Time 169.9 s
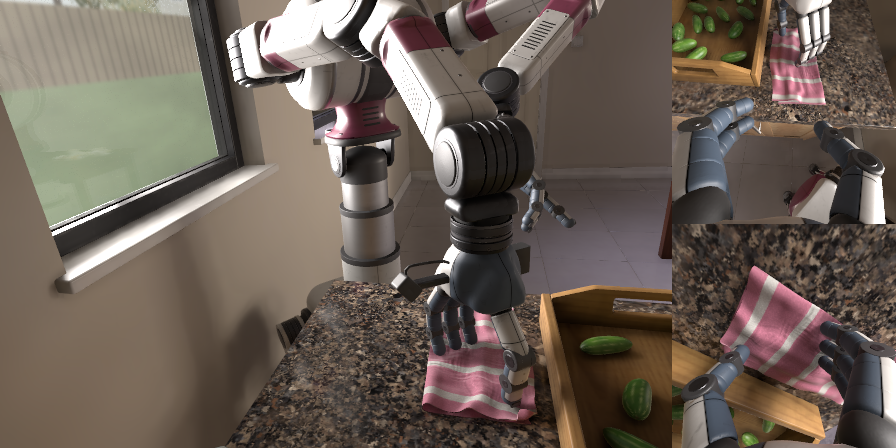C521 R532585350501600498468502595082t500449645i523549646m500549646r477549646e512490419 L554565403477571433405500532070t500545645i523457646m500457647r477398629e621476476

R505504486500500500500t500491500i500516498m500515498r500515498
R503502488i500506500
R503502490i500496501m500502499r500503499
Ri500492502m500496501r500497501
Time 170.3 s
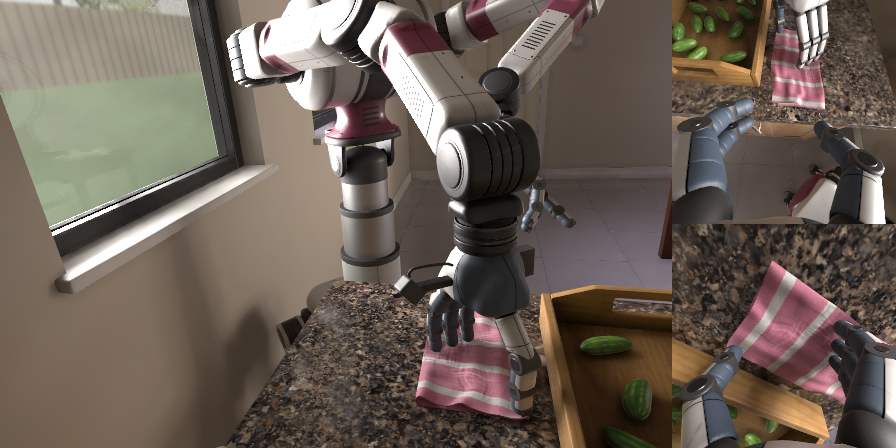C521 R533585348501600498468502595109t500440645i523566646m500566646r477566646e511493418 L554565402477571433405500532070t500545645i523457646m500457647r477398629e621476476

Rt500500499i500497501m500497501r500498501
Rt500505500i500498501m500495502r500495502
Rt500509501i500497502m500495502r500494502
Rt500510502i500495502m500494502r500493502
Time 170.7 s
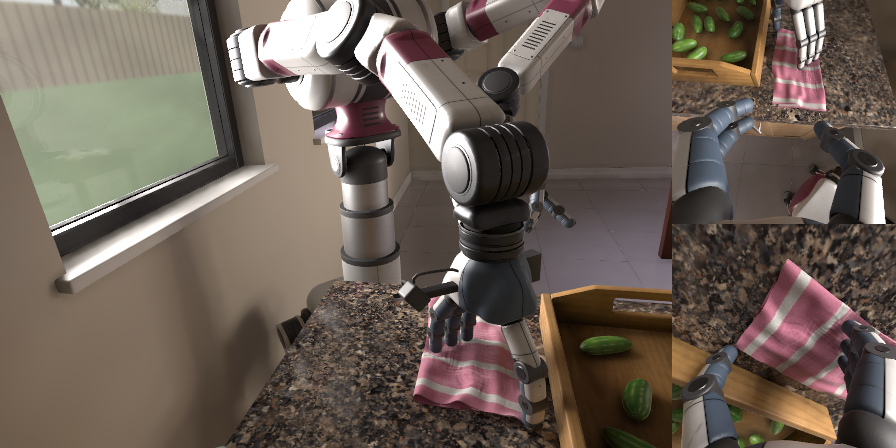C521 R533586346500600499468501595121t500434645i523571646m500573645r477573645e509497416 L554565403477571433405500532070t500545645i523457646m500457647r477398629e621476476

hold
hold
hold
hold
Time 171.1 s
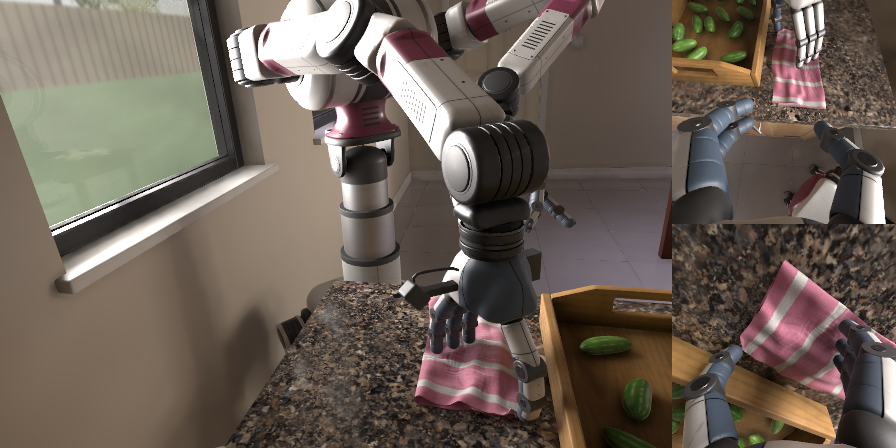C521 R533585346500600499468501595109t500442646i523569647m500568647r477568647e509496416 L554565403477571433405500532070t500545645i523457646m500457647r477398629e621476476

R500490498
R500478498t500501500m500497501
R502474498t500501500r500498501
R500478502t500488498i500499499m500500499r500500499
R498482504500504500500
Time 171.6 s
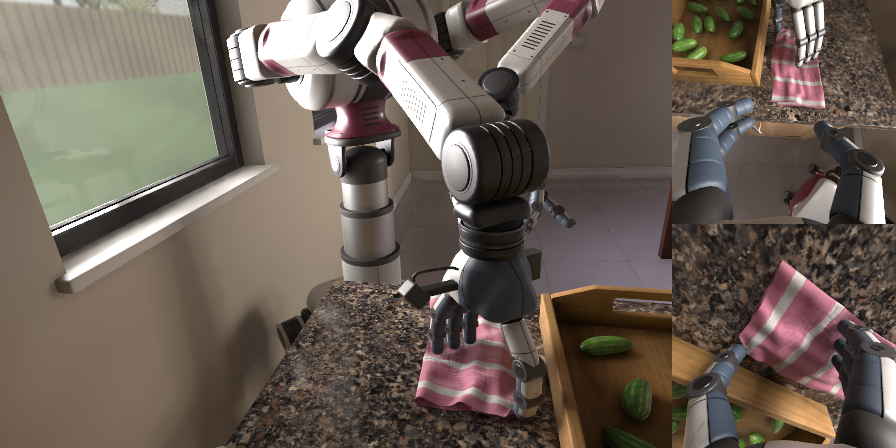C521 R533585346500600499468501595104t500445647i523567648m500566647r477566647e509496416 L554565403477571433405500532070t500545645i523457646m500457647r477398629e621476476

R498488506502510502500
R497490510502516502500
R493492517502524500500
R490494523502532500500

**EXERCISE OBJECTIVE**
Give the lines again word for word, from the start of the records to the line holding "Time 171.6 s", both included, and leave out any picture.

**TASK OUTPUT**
Time 169.9 s
C521 R532585350501600498468502595082t500449645i523549646m500549646r477549646e512490419 L554565403477571433405500532070t500545645i523457646m500457647r477398629e621476476

R505504486500500500500t500491500i500516498m500515498r500515498
R503502488i500506500
R503502490i500496501m500502499r500503499
Ri500492502m500496501r500497501
Time 170.3 s
C521 R533585348501600498468502595109t500440645i523566646m500566646r477566646e511493418 L554565402477571433405500532070t500545645i523457646m500457647r477398629e621476476

Rt500500499i500497501m500497501r500498501
Rt500505500i500498501m500495502r500495502
Rt500509501i500497502m500495502r500494502
Rt500510502i500495502m500494502r500493502
Time 170.7 s
C521 R533586346500600499468501595121t500434645i523571646m500573645r477573645e509497416 L554565403477571433405500532070t500545645i523457646m500457647r477398629e621476476

hold
hold
hold
hold
Time 171.1 s
C521 R533585346500600499468501595109t500442646i523569647m500568647r477568647e509496416 L554565403477571433405500532070t500545645i523457646m500457647r477398629e621476476

R500490498
R500478498t500501500m500497501
R502474498t500501500r500498501
R500478502t500488498i500499499m500500499r500500499
R498482504500504500500
Time 171.6 s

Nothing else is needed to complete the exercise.